Bakteri asam laktat (Lactobacillus spp.) dapat mengakibatkan kemandulan (sterilizer) oleh karena itu bakteri ini dapat menekan pertumbuhan mikroorganisme yang merugikan, meningkatkan percepatan perombakan bahan organik, menghancurkan bahan organik seperti lignin dan selulosa serta memfermentasikannya tanpa menimbulkan senyawa beracun yang ditimbulkan dari pembusukan bahan organik Bakteri ini dapat menekan pertumbuhan fusarium, yaitu mikroorganime merugikan yang menimbukan penyakit pada lahan/ tanaman yang terus menerus ditanami. 3. Ragi/Yeast (Saccharomyces spp.) Melalui proses fermentasi, ragi menghasilkan senyawa-senyawa bermanfaat bagi pertumbuhan tanaman dari asam amino dan gula yang dikeluarkan oleh bakteri fotosintetik atau bahan organik dan akar-akar tanaman. Ragi juga menghasilkan zat-zat bioaktif seperti hormon dan enzim untuk meningkatkan jumlah sel aktif dan perkembangan akar. Sekresi Ragi adalah substrat yang baik bakteri asam laktat dan Actinomycetes 4. Actinomycetes Actinomycetes menghasilkan zat-zat anti mikroba dari asam amino yang dihasilkan bakteri fotosintetik.Zat-zat anti mikroba ini menekan pertumbuhan jamur dan bakteri. Actinomycetes hidup berdampingan dengan bakteri fotosintetik bersama-sama meningkatkan mutu lingkungan tanah dengan cara meningkatkan aktivitas anti mikroba tanah. 5. Jamur Fermentasi Jamur fermentasi (Aspergillus dan Penicilium) menguraikan bahan secara cepat untuk menghasilkan alkohol, ester dan zat-zat anti mikroba.

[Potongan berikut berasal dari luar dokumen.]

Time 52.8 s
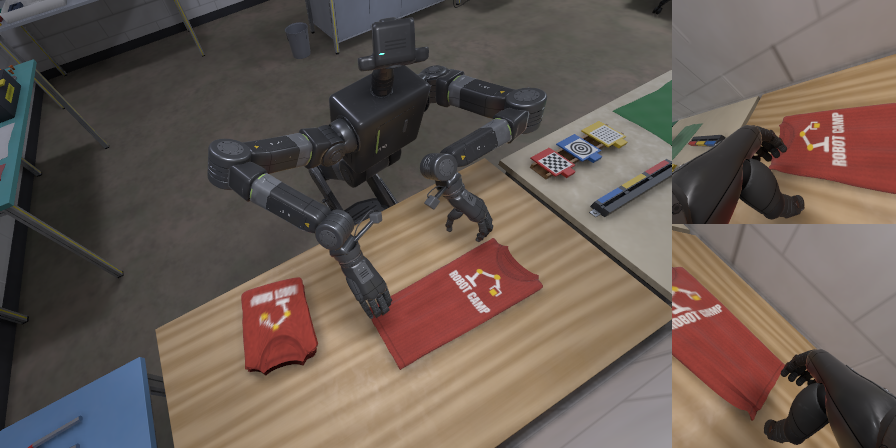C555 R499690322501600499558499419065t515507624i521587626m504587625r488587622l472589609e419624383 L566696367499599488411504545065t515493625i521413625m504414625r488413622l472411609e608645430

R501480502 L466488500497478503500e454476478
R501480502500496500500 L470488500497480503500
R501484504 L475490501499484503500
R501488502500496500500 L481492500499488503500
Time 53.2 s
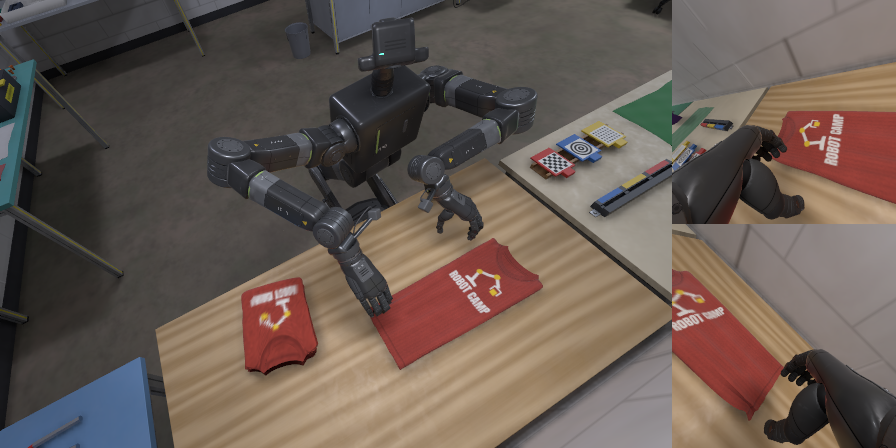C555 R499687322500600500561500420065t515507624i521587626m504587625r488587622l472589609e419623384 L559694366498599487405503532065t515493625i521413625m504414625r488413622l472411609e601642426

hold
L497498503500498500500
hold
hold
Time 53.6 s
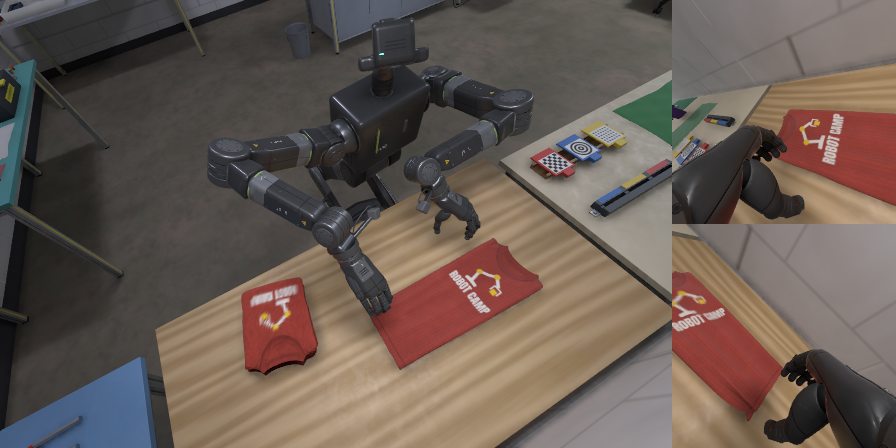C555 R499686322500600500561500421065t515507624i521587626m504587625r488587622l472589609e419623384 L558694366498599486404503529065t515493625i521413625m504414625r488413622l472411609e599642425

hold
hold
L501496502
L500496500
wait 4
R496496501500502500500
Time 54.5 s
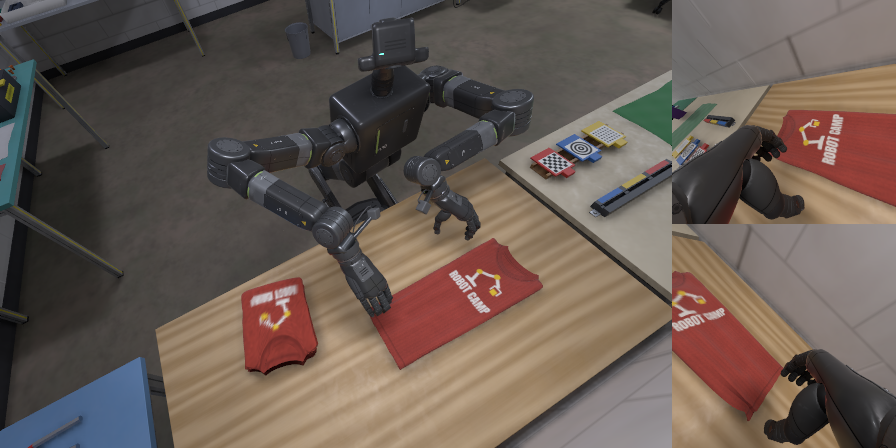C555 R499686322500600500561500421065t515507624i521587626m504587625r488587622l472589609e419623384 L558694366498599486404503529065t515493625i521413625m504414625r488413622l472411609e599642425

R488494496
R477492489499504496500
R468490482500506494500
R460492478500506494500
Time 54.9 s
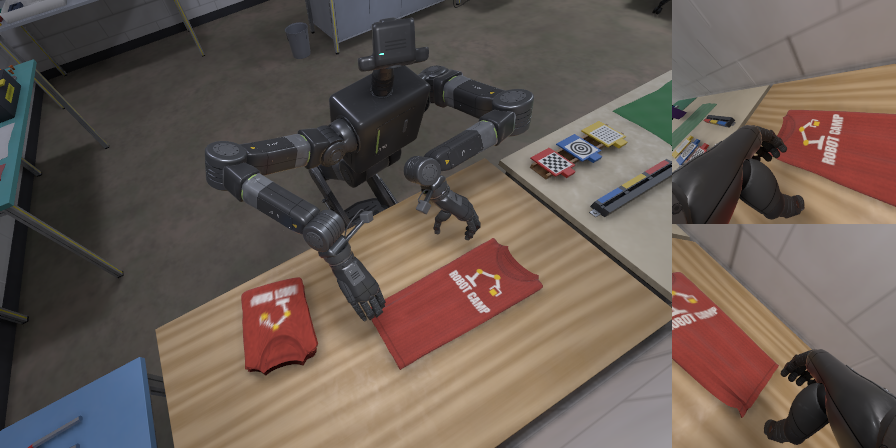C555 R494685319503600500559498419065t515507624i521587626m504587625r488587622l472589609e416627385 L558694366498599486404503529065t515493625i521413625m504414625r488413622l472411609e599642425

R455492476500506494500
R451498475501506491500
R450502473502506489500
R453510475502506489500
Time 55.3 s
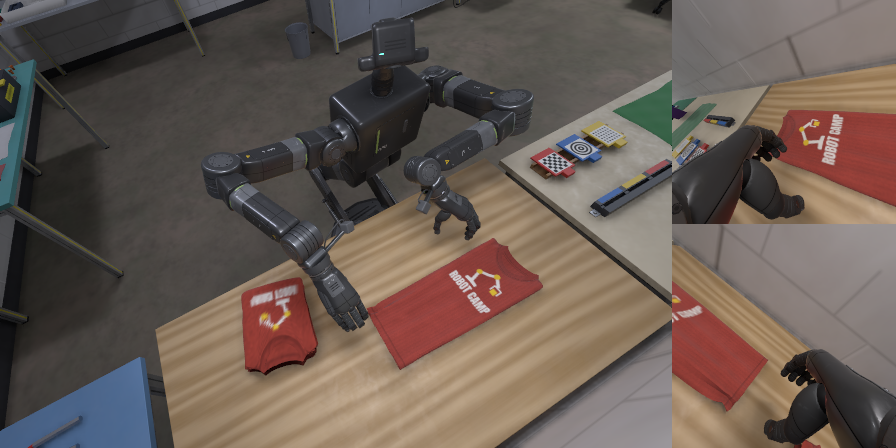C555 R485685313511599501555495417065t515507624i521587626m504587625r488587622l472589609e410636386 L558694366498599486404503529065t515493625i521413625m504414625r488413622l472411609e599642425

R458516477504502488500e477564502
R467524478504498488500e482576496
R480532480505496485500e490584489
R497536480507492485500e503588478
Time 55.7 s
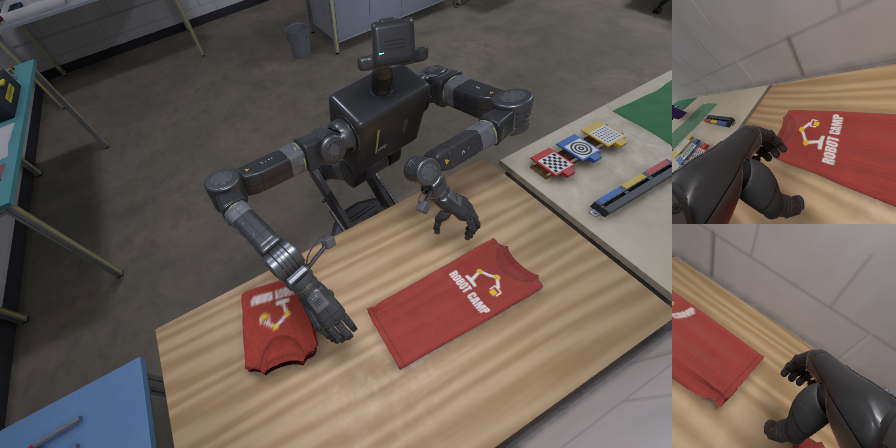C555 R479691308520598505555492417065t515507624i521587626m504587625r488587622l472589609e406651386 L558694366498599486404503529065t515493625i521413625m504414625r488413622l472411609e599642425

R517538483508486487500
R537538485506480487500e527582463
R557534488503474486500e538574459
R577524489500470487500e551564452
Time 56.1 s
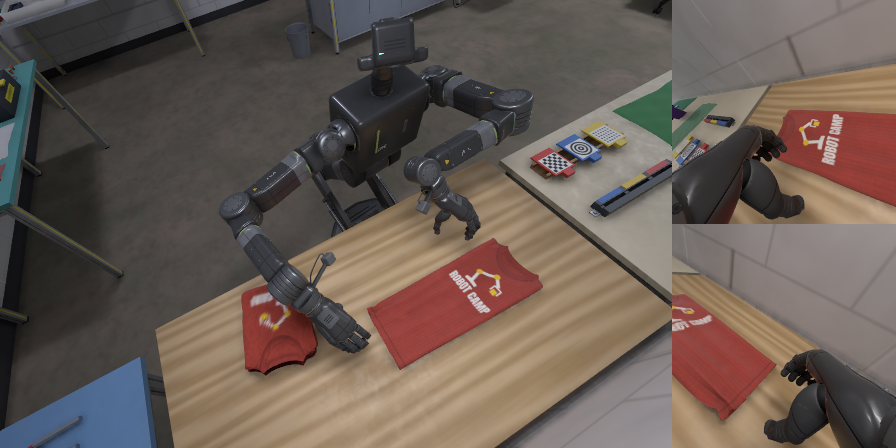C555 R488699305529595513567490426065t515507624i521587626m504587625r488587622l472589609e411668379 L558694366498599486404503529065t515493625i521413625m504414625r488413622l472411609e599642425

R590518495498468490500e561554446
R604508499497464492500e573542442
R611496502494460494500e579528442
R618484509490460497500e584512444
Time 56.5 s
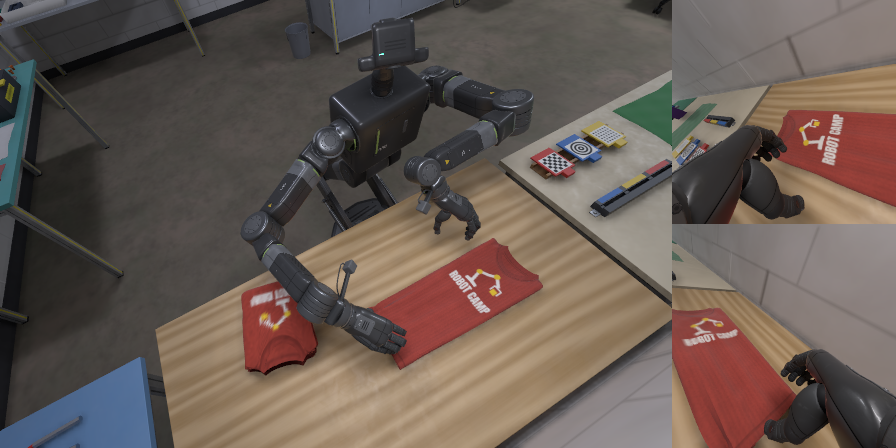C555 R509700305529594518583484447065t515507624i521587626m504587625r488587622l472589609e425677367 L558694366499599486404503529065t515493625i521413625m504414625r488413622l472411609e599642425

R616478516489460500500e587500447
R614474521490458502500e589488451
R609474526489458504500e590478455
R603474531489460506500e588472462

Pertumbuhan jamur ini membantu menghilangkan bau dan mencegah serbuan serangga dan ulat-ulat merugikan dengan cara menghilangkan penyediaan makanannya. Tiap species mikroorganisme mempunyai fungsi

masing-masing tetapi yang terpenting adalah bakteri fotosintetik yang menjadi pelaksana kegiatan EM4 terpenting. Bakteri ini disamping mendukung kegiatan mikroorganisme lainnya dan juga memanfaatkan zat-zat yang dihasilkan mikroorganisme lain (Djuarnani dkk., 2005). Dari hasil penelitian Siburian,2008 menyatakan bahwa kadar N,P dan K yang diperoleh akibat penambahan activator mempunyai range yang masuk pada kisaran standar untuk kadar N, P dan K yakni > 1,2%; 0,5%; dan 0,3%, dengan konsentrasi EM4 2,5% paling efektif terhadap kadar N yaitu 1,25 %. Pada penelitian Verawaty dan Tania,(2004) didapat waktu pengomposan sampah perkebunan tercepat setelah diberi EM4 dengan dosis 5mL/3kg sampah,namun pada akhir penelitian,disarankan untuk menggunakan dosis 3mL/3kg sampah agar lebih ekonomis.